The data we obtained in our tests allowed some conclusions.
First, we noticed both models have typical performances of value SSDs, with a high sequential read data rate, but with lower rates in write operations and on random accesses. We also noticed the maximum sequential rate of the SanDisk SSD PLUS 120 GiB is higher than the Kingston V300’s.
The tests also show that the performance comparison depends on the type of data we used. On the tests using only zeroes (ZeroFill), where the data is easily compressible, the SSDNow V300 was typically faster than the SSD PLUS.
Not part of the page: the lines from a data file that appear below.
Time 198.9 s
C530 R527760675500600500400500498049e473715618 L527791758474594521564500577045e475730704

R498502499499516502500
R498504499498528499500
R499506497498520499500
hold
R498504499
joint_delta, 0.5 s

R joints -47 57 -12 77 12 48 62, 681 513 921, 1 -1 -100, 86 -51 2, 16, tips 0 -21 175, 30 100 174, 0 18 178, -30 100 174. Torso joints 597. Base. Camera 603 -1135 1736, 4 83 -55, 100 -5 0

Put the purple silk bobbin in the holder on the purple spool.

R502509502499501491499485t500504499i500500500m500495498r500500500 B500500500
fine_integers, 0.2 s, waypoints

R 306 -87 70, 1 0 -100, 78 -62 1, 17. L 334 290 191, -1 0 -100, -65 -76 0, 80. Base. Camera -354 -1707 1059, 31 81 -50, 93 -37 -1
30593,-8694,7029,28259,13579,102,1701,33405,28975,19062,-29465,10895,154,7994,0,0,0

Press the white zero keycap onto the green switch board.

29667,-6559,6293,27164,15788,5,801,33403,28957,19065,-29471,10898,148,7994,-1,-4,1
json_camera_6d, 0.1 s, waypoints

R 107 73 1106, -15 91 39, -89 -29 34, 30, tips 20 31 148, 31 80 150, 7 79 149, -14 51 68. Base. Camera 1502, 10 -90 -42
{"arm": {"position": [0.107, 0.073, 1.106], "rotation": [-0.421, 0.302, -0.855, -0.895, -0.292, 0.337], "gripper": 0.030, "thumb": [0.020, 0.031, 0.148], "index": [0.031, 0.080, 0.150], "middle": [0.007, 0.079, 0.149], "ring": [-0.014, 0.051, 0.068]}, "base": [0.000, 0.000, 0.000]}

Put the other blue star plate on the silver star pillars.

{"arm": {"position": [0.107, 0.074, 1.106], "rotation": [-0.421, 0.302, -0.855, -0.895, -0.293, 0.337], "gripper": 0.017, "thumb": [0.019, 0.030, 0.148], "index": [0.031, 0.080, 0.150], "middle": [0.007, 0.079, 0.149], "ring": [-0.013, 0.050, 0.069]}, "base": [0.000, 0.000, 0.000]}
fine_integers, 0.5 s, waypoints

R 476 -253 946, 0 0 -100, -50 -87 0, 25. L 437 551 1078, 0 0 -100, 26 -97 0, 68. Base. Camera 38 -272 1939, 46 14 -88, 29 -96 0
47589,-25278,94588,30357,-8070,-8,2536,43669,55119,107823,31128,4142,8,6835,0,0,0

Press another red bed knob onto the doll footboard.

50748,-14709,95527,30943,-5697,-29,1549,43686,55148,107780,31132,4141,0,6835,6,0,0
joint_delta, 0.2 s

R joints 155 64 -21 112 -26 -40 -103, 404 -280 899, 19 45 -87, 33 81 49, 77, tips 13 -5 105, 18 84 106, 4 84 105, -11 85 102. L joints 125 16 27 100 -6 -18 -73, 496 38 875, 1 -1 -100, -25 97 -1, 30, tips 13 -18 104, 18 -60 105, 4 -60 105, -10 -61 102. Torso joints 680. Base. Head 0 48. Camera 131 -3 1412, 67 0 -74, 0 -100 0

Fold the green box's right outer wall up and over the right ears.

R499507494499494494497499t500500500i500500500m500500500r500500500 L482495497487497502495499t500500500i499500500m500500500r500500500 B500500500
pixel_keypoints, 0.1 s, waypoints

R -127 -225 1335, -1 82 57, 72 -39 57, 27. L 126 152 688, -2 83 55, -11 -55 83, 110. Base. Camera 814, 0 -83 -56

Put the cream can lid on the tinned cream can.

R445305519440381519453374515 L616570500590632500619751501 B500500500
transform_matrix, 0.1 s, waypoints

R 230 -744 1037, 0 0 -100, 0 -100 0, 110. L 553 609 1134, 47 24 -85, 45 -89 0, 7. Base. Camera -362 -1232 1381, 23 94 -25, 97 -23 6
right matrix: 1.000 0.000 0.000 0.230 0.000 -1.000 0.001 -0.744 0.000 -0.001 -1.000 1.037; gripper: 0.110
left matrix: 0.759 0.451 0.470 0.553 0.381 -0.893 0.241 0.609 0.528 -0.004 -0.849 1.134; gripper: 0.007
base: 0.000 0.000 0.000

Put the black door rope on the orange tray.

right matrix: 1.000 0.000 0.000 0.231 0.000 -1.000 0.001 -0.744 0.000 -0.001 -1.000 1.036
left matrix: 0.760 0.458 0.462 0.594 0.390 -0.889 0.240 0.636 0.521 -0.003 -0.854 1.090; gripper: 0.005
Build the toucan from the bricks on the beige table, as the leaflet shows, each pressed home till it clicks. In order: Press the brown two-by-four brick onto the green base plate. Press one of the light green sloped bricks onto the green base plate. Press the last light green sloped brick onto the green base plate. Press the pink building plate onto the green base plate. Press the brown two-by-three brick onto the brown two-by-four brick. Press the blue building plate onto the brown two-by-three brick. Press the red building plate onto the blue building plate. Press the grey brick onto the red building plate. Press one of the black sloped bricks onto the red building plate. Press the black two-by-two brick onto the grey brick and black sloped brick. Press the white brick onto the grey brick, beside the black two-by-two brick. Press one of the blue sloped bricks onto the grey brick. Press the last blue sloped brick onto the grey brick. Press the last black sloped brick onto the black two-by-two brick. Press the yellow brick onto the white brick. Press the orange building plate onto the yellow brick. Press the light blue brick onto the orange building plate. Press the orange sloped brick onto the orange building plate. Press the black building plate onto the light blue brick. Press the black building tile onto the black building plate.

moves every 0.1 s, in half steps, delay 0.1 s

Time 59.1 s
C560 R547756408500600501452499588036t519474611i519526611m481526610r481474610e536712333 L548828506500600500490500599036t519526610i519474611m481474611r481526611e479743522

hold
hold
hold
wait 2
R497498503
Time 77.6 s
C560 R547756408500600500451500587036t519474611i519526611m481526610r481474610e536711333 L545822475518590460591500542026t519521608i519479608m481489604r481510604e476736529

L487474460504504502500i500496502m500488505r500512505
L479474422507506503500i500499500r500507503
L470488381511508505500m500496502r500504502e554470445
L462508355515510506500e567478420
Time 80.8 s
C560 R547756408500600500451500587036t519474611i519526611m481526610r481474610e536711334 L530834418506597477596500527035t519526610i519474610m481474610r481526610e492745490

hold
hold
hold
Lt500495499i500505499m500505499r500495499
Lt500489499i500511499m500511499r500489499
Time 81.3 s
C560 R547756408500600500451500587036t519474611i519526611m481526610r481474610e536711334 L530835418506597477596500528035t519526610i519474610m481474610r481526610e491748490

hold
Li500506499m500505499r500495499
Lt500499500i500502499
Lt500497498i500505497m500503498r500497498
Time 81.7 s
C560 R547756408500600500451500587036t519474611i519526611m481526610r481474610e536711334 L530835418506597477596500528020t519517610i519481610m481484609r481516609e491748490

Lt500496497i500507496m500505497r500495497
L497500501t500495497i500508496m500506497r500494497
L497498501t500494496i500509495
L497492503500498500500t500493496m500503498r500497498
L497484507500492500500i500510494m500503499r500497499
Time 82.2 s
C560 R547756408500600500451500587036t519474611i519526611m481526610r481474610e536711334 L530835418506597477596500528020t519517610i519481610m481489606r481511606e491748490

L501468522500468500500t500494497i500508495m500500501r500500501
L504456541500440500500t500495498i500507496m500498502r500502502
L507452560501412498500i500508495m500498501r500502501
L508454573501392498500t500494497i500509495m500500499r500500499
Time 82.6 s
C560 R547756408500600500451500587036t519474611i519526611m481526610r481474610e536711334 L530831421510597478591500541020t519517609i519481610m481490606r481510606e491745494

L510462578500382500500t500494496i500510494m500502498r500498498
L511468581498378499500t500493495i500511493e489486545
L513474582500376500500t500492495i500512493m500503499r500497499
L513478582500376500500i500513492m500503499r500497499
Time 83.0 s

However, on the test with non-compressible data (what simulates the typical real-life big files, such as audio, video, and picture files) the model from Kingston had a big performance reduction, mostly on write tests, which is due to the fact the controller used by the V300 depends on data compression to achieve higher performance.
On the other hand, the SSD PLUS from SanDisk does not show a sensible performance reduction on the tests with incompressible data, which is excellent, since it is a typical behavior of most expensive SSDs.
So, which is the best model? Both of them were faster on some tests and slower on others, but as we mentioned, the fact the SanDisk SSD PLUS 120 GiB does not show a loss of performance with incompressible data makes it our recomendation among the tested models.
However, while they are both entry products, any one of them has a good cost/performance ratio and can be a good buy for the user who use only a hard disk on his computer, promoting a sensible performance improvement on the load times of the operating system, programs, and games.